By all accounts, Databricks has a data problem and so does everyone else.
“Everybody has some data, and has an idea of what they want to do,” said Jonathan Frankle, chief AI scientist at Databricks’ Mosaic AI. “Nobody shows up with nice, clean fine-tuning data that you can stick into a prompt or an [application programming interface].” That gap between ambition and usable input has become the defining bottleneck in enterprise AI.
Dirty data, not model size or GPU availability, is what’s holding back most organizations from realizing the promise of generative AI. And Databricks, a company that’s built its reputation on infrastructure for training large models, now finds itself facing the same challenge its customers do: the data is too messy.
To close that gap, Databricks is advancing a new machine learning technique and acquiring companies that attack the issue from a different angle. Its latest training method, Test-time Adaptive Optimization (TAO), circumvents the need for hand-labeled datasets entirely. Instead of requiring curated fine-tuning data, TAO identifies the best outputs a model can generate and trains the model to prefer those, an approach known as “best-of-N.” The selection is governed by DBRM, the Databricks Reward Model, which learns from human preferences to decide which responses are worth keeping.
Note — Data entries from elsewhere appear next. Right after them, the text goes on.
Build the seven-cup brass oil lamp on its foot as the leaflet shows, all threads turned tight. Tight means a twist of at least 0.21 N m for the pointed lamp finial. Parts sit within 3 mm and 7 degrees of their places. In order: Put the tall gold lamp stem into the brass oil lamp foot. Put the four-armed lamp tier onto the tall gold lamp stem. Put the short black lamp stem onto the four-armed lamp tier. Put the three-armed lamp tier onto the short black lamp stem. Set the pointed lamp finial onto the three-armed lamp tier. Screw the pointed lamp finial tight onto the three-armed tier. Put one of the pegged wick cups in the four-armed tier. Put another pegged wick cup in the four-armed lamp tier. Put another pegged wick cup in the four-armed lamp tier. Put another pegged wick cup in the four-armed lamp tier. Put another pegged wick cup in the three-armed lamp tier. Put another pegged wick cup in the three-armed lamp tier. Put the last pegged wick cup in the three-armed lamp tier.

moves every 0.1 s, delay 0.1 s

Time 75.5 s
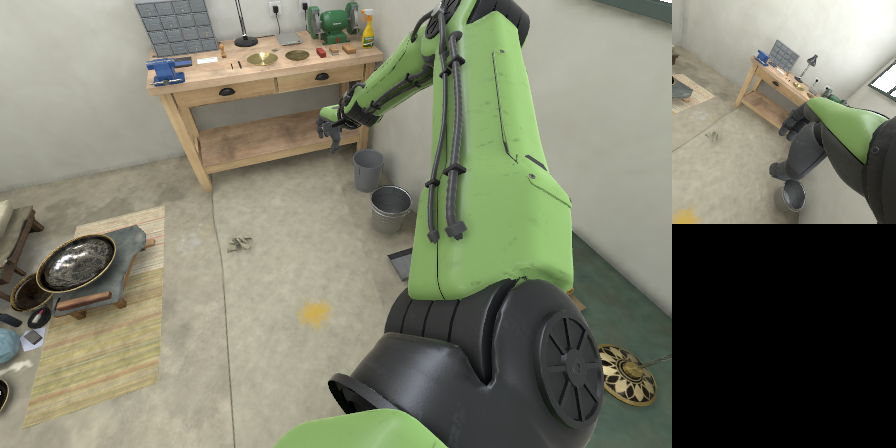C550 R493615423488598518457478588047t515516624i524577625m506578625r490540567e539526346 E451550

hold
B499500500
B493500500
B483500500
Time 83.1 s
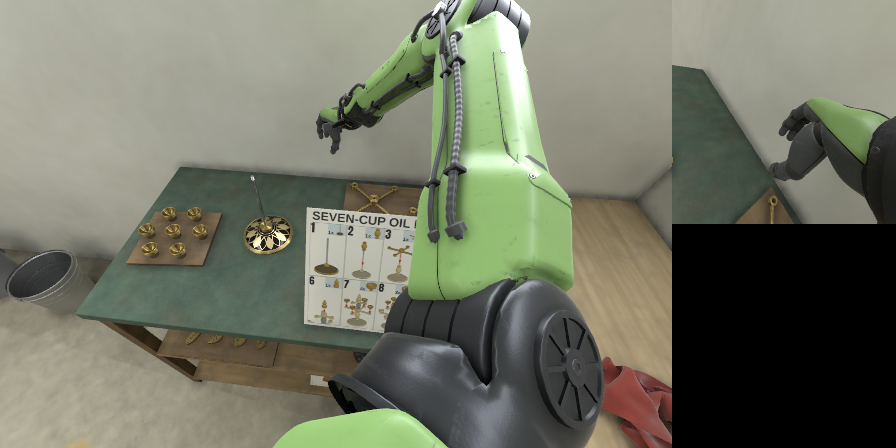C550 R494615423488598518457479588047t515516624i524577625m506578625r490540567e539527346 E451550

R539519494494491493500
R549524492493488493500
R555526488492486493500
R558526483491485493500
Frankle calls it “relatively lightweight reinforcement learning,” borrowing a strategy more often associated with OpenAI or DeepMind. But unlike those firms, Databricks is betting that such training techniques can make a difference only if paired with aggressive work on the data itself. “Without well-labeled, carefully curated data, it is challenging to fine-tune an LLM to do specific tasks,” he said. “This is exactly what every enterprise is trying to do.”
TAO is already delivering results. On FinanceBench, a benchmark for financial analysis, Meta’s Llama 3.1B model scores 68.4%. GPT-4o and OpenAI’s o3-mini hit around 82.1%. But with TAO, Databricks pushed Llama 3.1B to 82.8%, edging past both proprietary models.
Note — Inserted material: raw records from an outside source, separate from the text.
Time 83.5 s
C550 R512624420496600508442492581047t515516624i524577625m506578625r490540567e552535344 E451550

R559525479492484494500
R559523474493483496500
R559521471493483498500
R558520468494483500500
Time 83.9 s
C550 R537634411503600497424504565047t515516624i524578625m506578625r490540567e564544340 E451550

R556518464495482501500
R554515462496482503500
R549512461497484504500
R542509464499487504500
Still, reinforcement learning is no silver bullet. “It can behave in unpredictable ways,” said Christopher Amato, a Northeastern University professor specializing in the technique. But the upside, he added, is real: more scalable data labeling and better performance over time as models and their reward functions mature.
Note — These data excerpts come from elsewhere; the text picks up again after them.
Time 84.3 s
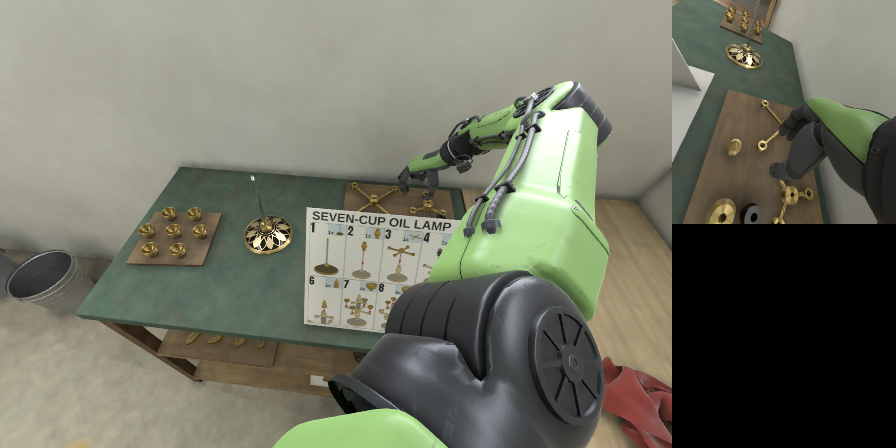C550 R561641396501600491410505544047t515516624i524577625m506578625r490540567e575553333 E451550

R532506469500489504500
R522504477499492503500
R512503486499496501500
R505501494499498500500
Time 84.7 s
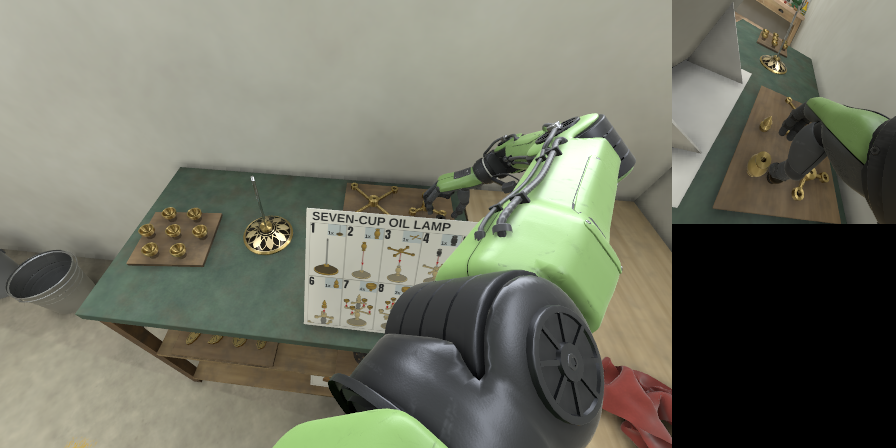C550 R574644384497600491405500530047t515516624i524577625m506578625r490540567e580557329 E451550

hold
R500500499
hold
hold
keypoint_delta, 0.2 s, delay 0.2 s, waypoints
Yet even clever methods like TAO don’t fix what Frankle keeps emphasizing: the input data is often stale, inconsistent, or hard to transform into features a model can learn from. That’s why, last week, Databricks quietly acquired Fennel AI founded by Nikhil Garg, Abhay Bothra, and Aditya Nambiar, a startup focused on real-time feature engineering. No price tag was disclosed, but after raising $15 billion in January, Databricks isn’t exactly short on cash.
Founded in 2023 by ex-Meta and Google Brain engineers Nikhil Garg and Abhay Bothra, Fennel offers a Python-native platform that lets data scientists define features directly with no data engineering team or custom pipelines required. Its core innovation is computing only what’s changed since the last run, avoiding redundant processing. For real-time use cases like fraud detection or personalized content ranking, that optimization can be the difference between laggy and live.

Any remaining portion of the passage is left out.